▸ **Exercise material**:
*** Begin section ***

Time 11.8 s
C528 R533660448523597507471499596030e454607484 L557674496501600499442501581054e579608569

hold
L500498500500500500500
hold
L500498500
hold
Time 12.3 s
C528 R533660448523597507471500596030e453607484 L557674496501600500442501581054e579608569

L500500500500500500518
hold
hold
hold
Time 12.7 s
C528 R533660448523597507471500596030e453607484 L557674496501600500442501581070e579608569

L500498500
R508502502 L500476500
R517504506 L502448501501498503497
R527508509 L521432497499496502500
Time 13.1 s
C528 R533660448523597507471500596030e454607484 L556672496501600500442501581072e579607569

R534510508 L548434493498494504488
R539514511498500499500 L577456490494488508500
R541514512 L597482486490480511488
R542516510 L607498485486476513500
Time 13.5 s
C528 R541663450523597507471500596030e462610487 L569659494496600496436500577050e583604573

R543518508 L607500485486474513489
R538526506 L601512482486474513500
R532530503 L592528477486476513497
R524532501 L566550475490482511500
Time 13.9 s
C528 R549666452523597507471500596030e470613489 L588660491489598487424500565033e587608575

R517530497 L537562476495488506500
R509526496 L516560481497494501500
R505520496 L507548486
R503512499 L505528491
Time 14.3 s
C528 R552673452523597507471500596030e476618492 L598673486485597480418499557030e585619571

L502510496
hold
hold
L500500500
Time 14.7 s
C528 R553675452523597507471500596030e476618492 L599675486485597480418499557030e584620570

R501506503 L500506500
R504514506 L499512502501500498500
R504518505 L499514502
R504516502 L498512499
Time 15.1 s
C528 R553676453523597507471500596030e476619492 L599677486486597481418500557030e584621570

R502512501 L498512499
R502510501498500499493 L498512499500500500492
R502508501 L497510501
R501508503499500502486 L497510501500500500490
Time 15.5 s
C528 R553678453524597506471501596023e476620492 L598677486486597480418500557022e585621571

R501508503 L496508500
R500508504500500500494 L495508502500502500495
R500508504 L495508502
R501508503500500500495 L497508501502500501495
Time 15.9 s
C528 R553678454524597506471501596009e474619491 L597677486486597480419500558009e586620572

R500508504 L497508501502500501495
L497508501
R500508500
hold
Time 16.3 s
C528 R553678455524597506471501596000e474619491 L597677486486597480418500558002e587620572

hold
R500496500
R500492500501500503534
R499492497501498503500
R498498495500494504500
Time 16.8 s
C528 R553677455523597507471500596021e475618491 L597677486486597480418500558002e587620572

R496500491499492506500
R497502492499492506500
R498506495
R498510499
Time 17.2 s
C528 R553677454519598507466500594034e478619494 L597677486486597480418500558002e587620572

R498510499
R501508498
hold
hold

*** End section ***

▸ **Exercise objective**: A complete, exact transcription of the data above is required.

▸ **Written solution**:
Time 11.8 s
C528 R533660448523597507471499596030e454607484 L557674496501600499442501581054e579608569

hold
L500498500500500500500
hold
L500498500
hold
Time 12.3 s
C528 R533660448523597507471500596030e453607484 L557674496501600500442501581054e579608569

L500500500500500500518
hold
hold
hold
Time 12.7 s
C528 R533660448523597507471500596030e453607484 L557674496501600500442501581070e579608569

L500498500
R508502502 L500476500
R517504506 L502448501501498503497
R527508509 L521432497499496502500
Time 13.1 s
C528 R533660448523597507471500596030e454607484 L556672496501600500442501581072e579607569

R534510508 L548434493498494504488
R539514511498500499500 L577456490494488508500
R541514512 L597482486490480511488
R542516510 L607498485486476513500
Time 13.5 s
C528 R541663450523597507471500596030e462610487 L569659494496600496436500577050e583604573

R543518508 L607500485486474513489
R538526506 L601512482486474513500
R532530503 L592528477486476513497
R524532501 L566550475490482511500
Time 13.9 s
C528 R549666452523597507471500596030e470613489 L588660491489598487424500565033e587608575

R517530497 L537562476495488506500
R509526496 L516560481497494501500
R505520496 L507548486
R503512499 L505528491
Time 14.3 s
C528 R552673452523597507471500596030e476618492 L598673486485597480418499557030e585619571

L502510496
hold
hold
L500500500
Time 14.7 s
C528 R553675452523597507471500596030e476618492 L599675486485597480418499557030e584620570

R501506503 L500506500
R504514506 L499512502501500498500
R504518505 L499514502
R504516502 L498512499
Time 15.1 s
C528 R553676453523597507471500596030e476619492 L599677486486597481418500557030e584621570

R502512501 L498512499
R502510501498500499493 L498512499500500500492
R502508501 L497510501
R501508503499500502486 L497510501500500500490
Time 15.5 s
C528 R553678453524597506471501596023e476620492 L598677486486597480418500557022e585621571

R501508503 L496508500
R500508504500500500494 L495508502500502500495
R500508504 L495508502
R501508503500500500495 L497508501502500501495
Time 15.9 s
C528 R553678454524597506471501596009e474619491 L597677486486597480419500558009e586620572

R500508504 L497508501502500501495
L497508501
R500508500
hold
Time 16.3 s
C528 R553678455524597506471501596000e474619491 L597677486486597480418500558002e587620572

hold
R500496500
R500492500501500503534
R499492497501498503500
R498498495500494504500
Time 16.8 s
C528 R553677455523597507471500596021e475618491 L597677486486597480418500558002e587620572

R496500491499492506500
R497502492499492506500
R498506495
R498510499
Time 17.2 s
C528 R553677454519598507466500594034e478619494 L597677486486597480418500558002e587620572

R498510499
R501508498
hold
hold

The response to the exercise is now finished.